Integrantes do grupo de risco, que compreende idosos, pessoas com pressão alta, diabetes e problemas respiratórios, devem seguir ainda mais a recomendação de não sair de casa. Poupar essas pessoas, indo ao mercado para fazer as compras por elas, por exemplo, é um ato de solidariedade que felizmente tem ganhado adeptos no Brasil.


Inimigo resistente


Um dos motivos pelos quais o novo coronavírus é tão avassalador é o quanto ele pode sobreviver em algumas superfícies. De acordo com um estudo publicado na revista científica "New England Journal of Medicine", o microrganismo consegue resistir até 72 horas em superfícies de plástico ou aço inox, materiais muito comuns no dia a dia. O Sars-Cov-2 pode, portanto, permanecer em maçanetas, aparelhos eletrônicos, bancadas e assentos de transporte coletivo.

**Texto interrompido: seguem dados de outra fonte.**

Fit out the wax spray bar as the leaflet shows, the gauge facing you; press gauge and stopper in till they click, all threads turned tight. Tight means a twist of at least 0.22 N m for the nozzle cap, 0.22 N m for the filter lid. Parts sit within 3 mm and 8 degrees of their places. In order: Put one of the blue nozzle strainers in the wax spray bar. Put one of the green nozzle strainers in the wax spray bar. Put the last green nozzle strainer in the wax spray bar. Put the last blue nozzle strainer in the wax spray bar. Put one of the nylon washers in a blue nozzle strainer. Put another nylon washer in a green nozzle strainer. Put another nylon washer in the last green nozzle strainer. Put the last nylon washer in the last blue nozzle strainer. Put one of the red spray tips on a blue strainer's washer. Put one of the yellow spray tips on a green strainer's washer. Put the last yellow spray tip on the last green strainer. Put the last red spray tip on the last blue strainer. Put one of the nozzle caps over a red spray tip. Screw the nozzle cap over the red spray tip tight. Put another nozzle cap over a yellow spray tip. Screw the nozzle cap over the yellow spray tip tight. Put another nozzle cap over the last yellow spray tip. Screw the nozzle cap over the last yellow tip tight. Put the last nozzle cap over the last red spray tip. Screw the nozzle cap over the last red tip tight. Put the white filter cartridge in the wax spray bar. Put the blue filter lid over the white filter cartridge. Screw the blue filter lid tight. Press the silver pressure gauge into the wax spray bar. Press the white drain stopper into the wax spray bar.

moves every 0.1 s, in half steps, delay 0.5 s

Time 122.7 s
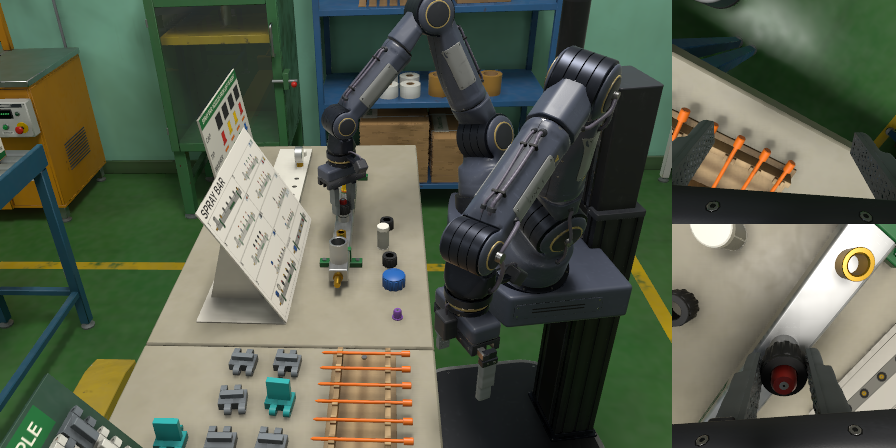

A mesma pesquisa revelou que as partículas do vírus podem durar cerca de três horas no ar - após um paciente contaminado espirrar, por exemplo -, e que também é eliminado nas fezes.


Ainda não há resultados conclusivos sobre o tempo de vida em tecidos e calçados, mas já recomenda-se retirar roupa e sapatos assim que chegar em casa. Da mesma forma, deve-se evitar usar a mesma roupa por mais de um dia. Superfícies devem ser limpas com frequência com álcool 70% ou água sanitária. A higiene – pessoal e dos ambientes - é uma grande aliada no combate ao novo coronavírus.


Em um ponto, a ciência é unânime: portadores assintomáticos podem transmitir facilmente o Sars-Cov-2, e com a falta de testes para todos, muitas pessoas infectadas pelo vírus podem não receber o diagnóstico correto. Crianças frequentemente são vetores assintomáticos do vírus, e tamanha é a importância de mantê-las afastadas de pessoas no grupo de risco neste momento.


E em tempos de pânico, cresce a disseminação de notícias falsas sobre o novo coronavírus. Circula nas redes sociais, por exemplo, o boato de que vírus não resiste a altas temperaturas, o que não é verdade: apesar de ainda estar sendo estudado, cientistas afirmam que o Sars-Cov-2 está se comportando de maneira parecida em climas tropicais, como o brasileiro.


A OZZ Saúde vem orientado seus colaboradores sobre como lidar com a pandemia com base somente em informações dos órgãos oficiais de saúde. Esperamos que, seguindo as recomendações oficiais, possamos atravessar este momento da forma mais tranquila possível.